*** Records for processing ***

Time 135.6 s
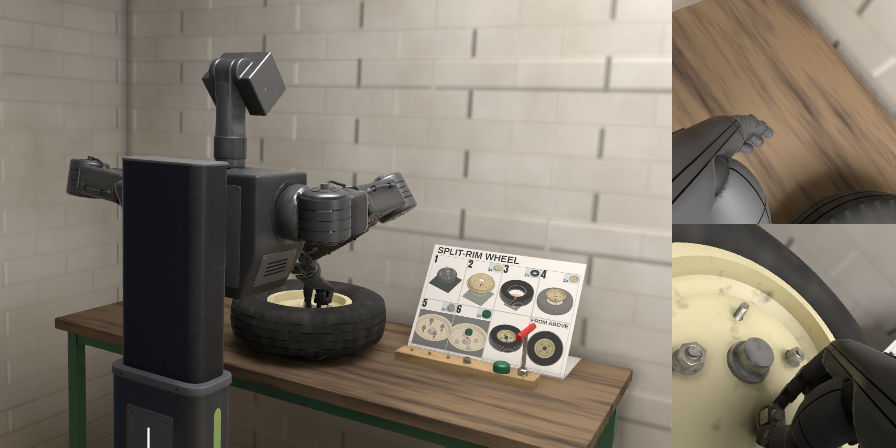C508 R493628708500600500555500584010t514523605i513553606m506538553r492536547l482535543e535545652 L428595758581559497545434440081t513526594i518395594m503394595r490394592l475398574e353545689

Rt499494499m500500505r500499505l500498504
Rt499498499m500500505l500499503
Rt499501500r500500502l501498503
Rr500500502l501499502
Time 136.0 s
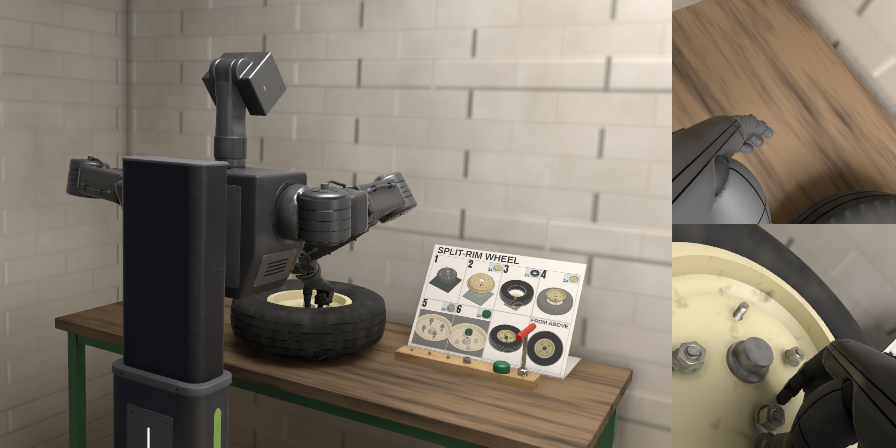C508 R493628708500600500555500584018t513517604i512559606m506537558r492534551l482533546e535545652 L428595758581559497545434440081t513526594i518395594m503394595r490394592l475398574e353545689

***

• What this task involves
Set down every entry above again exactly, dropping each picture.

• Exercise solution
Time 135.6 s
C508 R493628708500600500555500584010t514523605i513553606m506538553r492536547l482535543e535545652 L428595758581559497545434440081t513526594i518395594m503394595r490394592l475398574e353545689

Rt499494499m500500505r500499505l500498504
Rt499498499m500500505l500499503
Rt499501500r500500502l501498503
Rr500500502l501499502
Time 136.0 s
C508 R493628708500600500555500584018t513517604i512559606m506537558r492534551l482533546e535545652 L428595758581559497545434440081t513526594i518395594m503394595r490394592l475398574e353545689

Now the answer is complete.